How about this? “The ticket,” a new independent party spokesman declared at a Washington Press Club gala, “is Karl Marx and Ayn Rand. Deal with it.”
Remember, the 2-party hallucination is matched by the American-public hallucination. Both sides of the equation represent absolute insanity.
The public is ready to accept the fact (after a few huge protests) that the Primary votes aren’t votes at all. Just a beauty contest. The two parties pick their candidates in whatever way they decide to.
“Okay, you voted, now shut up and let us give you the most corrupt candidates we can conjure. That’s how the system works.”
“Who’s more hideous? A or B? B, right? So let’s give them B.”

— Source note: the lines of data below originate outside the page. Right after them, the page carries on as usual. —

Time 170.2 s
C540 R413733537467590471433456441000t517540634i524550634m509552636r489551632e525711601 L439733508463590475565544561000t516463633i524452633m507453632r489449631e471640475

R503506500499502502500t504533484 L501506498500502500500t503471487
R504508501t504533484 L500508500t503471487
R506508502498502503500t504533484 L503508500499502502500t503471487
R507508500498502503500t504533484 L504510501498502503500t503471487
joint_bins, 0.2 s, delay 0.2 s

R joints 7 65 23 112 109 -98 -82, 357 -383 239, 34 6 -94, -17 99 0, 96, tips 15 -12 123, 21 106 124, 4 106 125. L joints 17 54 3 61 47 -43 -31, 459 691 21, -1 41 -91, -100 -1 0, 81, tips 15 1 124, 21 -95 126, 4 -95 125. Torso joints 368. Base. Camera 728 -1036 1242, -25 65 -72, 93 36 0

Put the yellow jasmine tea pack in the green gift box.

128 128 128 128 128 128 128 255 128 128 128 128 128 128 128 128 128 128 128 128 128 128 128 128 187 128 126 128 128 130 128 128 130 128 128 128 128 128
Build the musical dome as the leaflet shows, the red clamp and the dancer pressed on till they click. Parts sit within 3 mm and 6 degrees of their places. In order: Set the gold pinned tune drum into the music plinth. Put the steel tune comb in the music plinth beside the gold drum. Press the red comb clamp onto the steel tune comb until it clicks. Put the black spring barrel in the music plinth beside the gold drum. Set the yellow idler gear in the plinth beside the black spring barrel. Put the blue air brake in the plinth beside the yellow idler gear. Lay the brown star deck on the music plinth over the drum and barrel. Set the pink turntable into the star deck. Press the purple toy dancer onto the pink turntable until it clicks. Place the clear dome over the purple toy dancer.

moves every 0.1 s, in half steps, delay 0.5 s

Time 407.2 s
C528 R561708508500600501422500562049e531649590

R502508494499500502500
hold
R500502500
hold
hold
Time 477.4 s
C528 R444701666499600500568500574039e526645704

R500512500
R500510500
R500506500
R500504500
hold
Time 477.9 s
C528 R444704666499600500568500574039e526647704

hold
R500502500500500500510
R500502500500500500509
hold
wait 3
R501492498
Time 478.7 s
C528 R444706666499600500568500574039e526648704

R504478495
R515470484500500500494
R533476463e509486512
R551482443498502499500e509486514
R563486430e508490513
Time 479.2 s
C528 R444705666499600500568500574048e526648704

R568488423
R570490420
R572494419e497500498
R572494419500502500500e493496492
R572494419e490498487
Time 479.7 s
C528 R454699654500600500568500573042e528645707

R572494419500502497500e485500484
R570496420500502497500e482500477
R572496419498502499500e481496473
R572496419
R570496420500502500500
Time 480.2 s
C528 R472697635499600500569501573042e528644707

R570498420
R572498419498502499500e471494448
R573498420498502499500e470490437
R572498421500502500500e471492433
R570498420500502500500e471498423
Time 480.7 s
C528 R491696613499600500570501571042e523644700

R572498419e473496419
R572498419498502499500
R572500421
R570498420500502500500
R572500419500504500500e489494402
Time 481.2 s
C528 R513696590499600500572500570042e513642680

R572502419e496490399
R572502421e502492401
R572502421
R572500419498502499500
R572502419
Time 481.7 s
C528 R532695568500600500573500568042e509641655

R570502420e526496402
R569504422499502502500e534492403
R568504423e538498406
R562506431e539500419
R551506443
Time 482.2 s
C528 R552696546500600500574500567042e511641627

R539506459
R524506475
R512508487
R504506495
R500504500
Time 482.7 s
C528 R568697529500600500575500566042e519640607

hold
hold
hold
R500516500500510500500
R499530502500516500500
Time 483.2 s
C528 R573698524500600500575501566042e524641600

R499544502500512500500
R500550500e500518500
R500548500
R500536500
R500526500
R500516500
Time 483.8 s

Here’s a plus for a Bernie-Donald ticket: the media will gnash and weep, weep and gnash.
“How can you possibly explain running with Bernie, Mr. Trump?”
“I don’t explain. I hate him, but he’s a pretty good guy. When we’re elected, we’ll argue every point. We’ll hammer it out. We’ll have to. Just last night, we both decided we don’t want any unnecessary wars. That was big. It’s better to defend America than go off attacking people overseas. What else? I think he sort of likes Putin. So do I. So we’ll go over to Moscow and see him and tell him this new Cold War is ridiculous. We’re going to cancel the strategy of surrounding Russia with bases.”
“And you, Mr. Sanders. How can you possibly explain running with Mr. Trump?”
“I hate him. He stands for everything I oppose. But I kind of enjoy talking to him. We’re working on a plan to stop US companies from shutting down factories and going abroad. We want to bring jobs back here. Turns out there are a lot of things we can do.”
“But Mr. Sanders, just a few months ago, you said Mr. Trump was a sleaze-bag capitalist.”
“He is. But I’ve come to realize he has advantages over Hillary Clinton. To your point, he’s somewhat less sleazy. Actually, far less sleazy. I presented him with my plan for worker-owned businesses in America. Not as a mandate, but through tax breaks and minor funding. He wasn’t opposed. In fact, he said he was willing to try that with one of his companies, which I understand is going broke. I convinced him this isn’t some Communist plot. It’s motivating to employees. It’s participatory democracy. And if it works, it’s good.”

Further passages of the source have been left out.